If fossils are distributed more randomly in a well-cemented rock, or in a thicker shell bed, they can be found by breaking a sample into smaller and smaller pieces. It is possible that small fossils may be somewhat under-sampled during this type of processing because large fossils create larger areas of weakness within a rock. However, under-sampling of small fossils will be reduced by more complete processing of a sample (i.e., breaking it into more and smaller pieces). However, this processing could reduce large fossils to unidentifiable or uncountable fragments, even as it exposes complete small fossils on fracture faces. Thus, the extent of bias depends on the choices made during sample preparation. Also, size-related bias will only occur if large and small fossils co-occur in the same sample; if all fossils are similar in size, then size will not affect the probability of collection. In our experience with Paleozoic fossils (e.g., Bush et al. 2015), fossils that are 4-5 mm or larger are relatively easy to find, although fine morphological details may not be preserved in molds in coarser sediments. Again, if diagenetic processes or sample preparation have eliminated some taxa, then the complete diversity of a sample cannot be recovered (Figure 8D-F). In other cases, however, methodological biases could have a range of effects (Figure 8A-C), depending on how they affect the relative abundance distribution.

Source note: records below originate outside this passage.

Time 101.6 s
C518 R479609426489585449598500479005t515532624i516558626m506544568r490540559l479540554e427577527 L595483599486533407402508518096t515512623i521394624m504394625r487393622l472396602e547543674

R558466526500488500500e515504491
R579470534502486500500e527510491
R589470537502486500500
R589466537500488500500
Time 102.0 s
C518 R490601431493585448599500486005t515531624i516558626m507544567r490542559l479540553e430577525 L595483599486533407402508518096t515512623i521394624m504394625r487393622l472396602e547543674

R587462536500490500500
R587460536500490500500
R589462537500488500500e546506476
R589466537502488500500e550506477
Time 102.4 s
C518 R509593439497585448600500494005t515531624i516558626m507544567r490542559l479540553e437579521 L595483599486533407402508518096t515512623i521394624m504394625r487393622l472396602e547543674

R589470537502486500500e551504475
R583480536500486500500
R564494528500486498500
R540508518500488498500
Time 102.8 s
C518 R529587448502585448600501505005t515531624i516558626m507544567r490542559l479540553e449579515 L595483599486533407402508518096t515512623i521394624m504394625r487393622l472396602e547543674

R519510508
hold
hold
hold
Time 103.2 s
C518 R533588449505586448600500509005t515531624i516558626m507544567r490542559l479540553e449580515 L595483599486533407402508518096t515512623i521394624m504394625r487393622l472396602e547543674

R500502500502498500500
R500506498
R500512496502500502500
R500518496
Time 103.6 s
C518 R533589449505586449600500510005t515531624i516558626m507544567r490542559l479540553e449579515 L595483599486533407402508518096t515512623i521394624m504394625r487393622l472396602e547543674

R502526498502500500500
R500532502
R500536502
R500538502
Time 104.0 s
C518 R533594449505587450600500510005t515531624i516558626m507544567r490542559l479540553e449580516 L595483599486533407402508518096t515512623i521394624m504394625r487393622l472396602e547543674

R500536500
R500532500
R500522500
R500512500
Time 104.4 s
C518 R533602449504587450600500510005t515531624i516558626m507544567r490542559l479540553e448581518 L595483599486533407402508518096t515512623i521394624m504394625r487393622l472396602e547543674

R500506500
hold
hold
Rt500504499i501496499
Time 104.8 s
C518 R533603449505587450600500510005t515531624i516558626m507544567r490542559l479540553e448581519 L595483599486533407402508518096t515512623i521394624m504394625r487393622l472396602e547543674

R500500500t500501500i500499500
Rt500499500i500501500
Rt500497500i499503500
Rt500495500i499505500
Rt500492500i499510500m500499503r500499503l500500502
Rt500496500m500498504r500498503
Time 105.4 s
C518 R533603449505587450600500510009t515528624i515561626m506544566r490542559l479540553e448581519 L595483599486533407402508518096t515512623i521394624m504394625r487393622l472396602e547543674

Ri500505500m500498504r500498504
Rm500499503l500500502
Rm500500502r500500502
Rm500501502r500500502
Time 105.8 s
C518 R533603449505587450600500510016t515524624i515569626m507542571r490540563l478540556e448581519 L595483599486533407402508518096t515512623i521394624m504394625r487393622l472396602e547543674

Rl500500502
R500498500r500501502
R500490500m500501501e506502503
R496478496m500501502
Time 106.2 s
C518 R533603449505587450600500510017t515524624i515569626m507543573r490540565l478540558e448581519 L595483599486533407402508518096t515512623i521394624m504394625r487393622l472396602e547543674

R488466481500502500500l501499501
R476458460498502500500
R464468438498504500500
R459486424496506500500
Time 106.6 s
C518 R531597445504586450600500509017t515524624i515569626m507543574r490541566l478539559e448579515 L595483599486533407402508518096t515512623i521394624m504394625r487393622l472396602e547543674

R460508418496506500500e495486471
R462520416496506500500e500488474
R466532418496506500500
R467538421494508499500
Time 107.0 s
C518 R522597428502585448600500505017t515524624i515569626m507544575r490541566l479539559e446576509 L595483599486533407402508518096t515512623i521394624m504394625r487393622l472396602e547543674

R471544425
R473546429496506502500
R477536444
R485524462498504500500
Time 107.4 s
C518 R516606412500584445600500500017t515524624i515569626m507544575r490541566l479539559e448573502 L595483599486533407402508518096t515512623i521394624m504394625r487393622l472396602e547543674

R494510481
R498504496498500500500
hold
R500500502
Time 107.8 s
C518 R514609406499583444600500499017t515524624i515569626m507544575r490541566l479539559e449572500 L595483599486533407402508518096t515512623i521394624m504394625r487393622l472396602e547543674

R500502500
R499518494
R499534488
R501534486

In our poorly lithified samples, we had some capacity to remove sediment from shell surfaces, which may have mitigated perceptual biases to some extent by improving our ability to identify all species. The under-counting of certain taxa might be more severe in well-cemented samples where sediment cannot be removed easily from fossils. Moldic preservation may alleviate this problem, however, if the impressions of shell surfaces are well preserved.
In sum, the effects of lithification on biological patterns are probably highly variable, and for some studies, methodological biases are probably minor. Even when lithification imparts more serious biases, these biases may not be an impediment if all samples in a study are biased similarly. Given that lithification and fossil dissolution can be linked, lithification may provide a useful warning that diagenetic biases should be carefully evaluated, even if the methodological effects of lithification are not the primary source of bias.
CONCLUSIONS
Lithification can affect the measurement of species richness both through methodological biases related to the sampling of solid rock and through diagenetic biases related to the alteration and/or destruction of fossils by dissolution and other processes. To isolate the effects of methodological biases, we cemented samples of unconsolidated, fossiliferous Pleistocene sediment into artificial rocks. We compared the observed biodiversity of these samples to that measured from replicate control samples that were not cemented and that were sieved. The comparison focuses specifically on the biases introduced by changing the physical nature of the matrix surrounding the fossils without altering or destroying any fossils.
Our sampling of the poorly lithified artificial rocks was not destructive to the fossils, and we excluded fossils smaller than 4 mm, so this test probably represents a best-case scenario for recovering biological patterns. Even so, mild biases were introduced by non-randomness in locating and identifying specimens in the lithified samples. The lithified samples had slightly higher sampling-standardized species richness than the unlithified control samples due to over-representation of rare species, which we ascribe to the human tendency to notice new and rare items and overlook common items.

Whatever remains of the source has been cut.